In the present disclosure, the coating solution for preparing an electrode contains at least one platinum group metal precursor and at least one rare earth metal precursor.

In the present disclosure, the platinum group metal precursor can be a salt or an oxide of the platinum group metal. Herein, the salt or the oxide can be in the form of a hydrate.

For example, the platinum group metal precursor can be at least one selected from the group consisting of ruthenium chloride hydrate (RuCl₃.nH₂O), tetraamine platinum(II) chloride hydrate (Pt(NH₃)₄Cl₂.H₂O), rhodium chloride (RhCl₃), rhodium nitrate hydrate (Rh(NO₃)₃.nH₂O), iridium chloride hydrate (IrCl₃.nH₂O), and palladium nitrate (Pd(NO₃)₂).

The platinum group metal precursor is calcined in the heat-treating step and converted into catalytically active particles, that is, metal or compound particles that are catalytically active for the reduction of water. When the platinum group metal or compound is contained in the electrode, an effect of improving the electrode overvoltage can be obtained.

The rare earth metal precursor is a salt or an oxide containing the rare earth metal described above. Specifically, the rare earth metal precursor can be at least one selected from the group consisting of cerium(III) nitrate (Ce(NO₃)₃), cerium(III) carbonate (Ce₂(CO₃)₃), cerium(III) chloride (CeCl₃), yttrium oxide (Y₂O₃), and yttrium carbonate (Y₂(CO₃)₃), but the present disclosure is not limited thereto.

The salt or the oxide can be in the form of a hydrate. For example, cerium nitrate 6 hydrate, cerium carbonate 5, 8, or 9 hydrate, cerium chloride 1, 3, 6, or 7 hydrate, yttrium carbonate 3 hydrate, and the like can be used.

The rare earth metal precursor is calcined in the heat-treating step and converted into a rare earth metal oxide. The granular form of the rare earth metal oxide has insufficient hydrogen-generating activity, but changes from a granular form to a needle-like form under an environment in which hydrogen is generated. This needle-like form supports the catalyst layer of the platinum group compound and has an effect of reducing the detachment of the catalyst layer.

It was confirmed that the needle-like structure of the rare earth metal oxide significantly increased during cell operation in the electrode for electrolysis prepared according to the present disclosure as compared with the electrode prepared by conventional methods. Accordingly, the electrode for electrolysis of the present disclosure exhibits excellent durability such as stably maintaining the electrode performance even after a reverse current occurs.

Preferably, in the present disclosure, the rare earth metal precursor includes at least one cerium (Ce) salt or oxide. According to a preferred embodiment of the present disclosure, cerium nitrate hexahydrate (Ce(NO₃)₃.6H₂O) can be used as the rare earth metal precursor, and ruthenium chloride hydrate (RuCl₃.nH₂O) can be used as the platinum group metal precursor.

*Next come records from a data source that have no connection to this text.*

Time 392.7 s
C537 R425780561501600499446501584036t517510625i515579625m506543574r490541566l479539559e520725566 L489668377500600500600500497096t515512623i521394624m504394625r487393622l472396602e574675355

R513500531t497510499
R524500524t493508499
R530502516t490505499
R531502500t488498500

A ratio of the platinum group metal precursor and the rare earth metal precursor is not particularly limited, and can be appropriately adjusted depending on the kind of the precursor. The platinum group metal precursor and the rare earth metal precursor can be used in a molar ratio of 1:1 to 10:1, or 3:1 to 10:1 in order to optimize catalytic activity of the finally prepared electrode for electrolysis.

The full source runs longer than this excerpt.